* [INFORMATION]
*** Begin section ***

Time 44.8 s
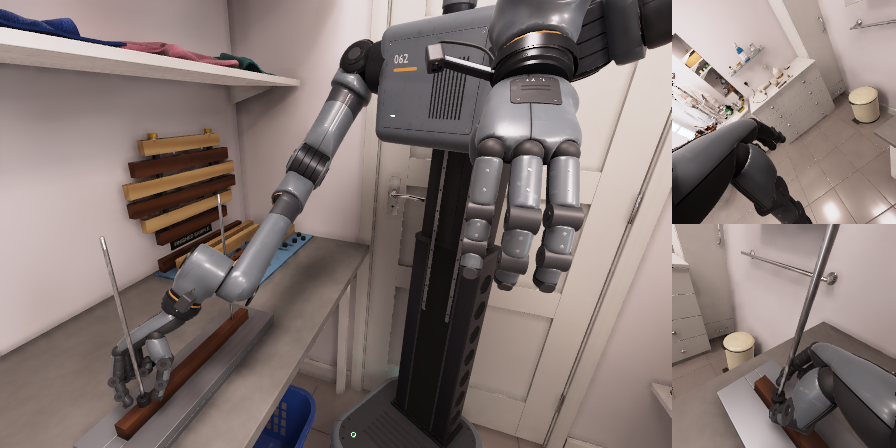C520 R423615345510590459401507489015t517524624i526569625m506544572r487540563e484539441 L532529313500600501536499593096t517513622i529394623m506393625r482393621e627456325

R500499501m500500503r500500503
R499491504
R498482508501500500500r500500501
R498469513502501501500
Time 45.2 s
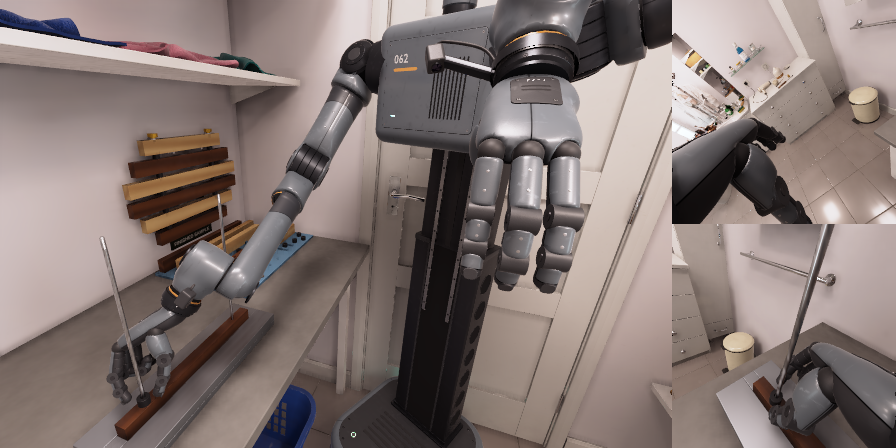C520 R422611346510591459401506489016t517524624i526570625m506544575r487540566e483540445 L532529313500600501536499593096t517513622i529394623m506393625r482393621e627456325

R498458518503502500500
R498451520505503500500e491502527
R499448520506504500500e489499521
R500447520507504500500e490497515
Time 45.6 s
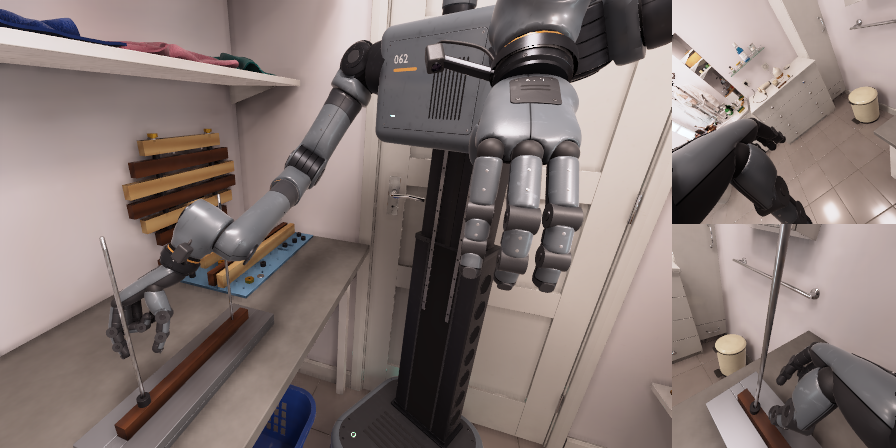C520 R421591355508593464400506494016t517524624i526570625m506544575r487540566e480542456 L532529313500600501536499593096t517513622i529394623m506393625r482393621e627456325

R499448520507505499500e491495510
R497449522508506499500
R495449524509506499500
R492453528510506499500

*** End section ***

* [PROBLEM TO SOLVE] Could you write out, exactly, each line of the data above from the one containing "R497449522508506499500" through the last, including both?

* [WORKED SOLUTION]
R497449522508506499500
R495449524509506499500
R492453528510506499500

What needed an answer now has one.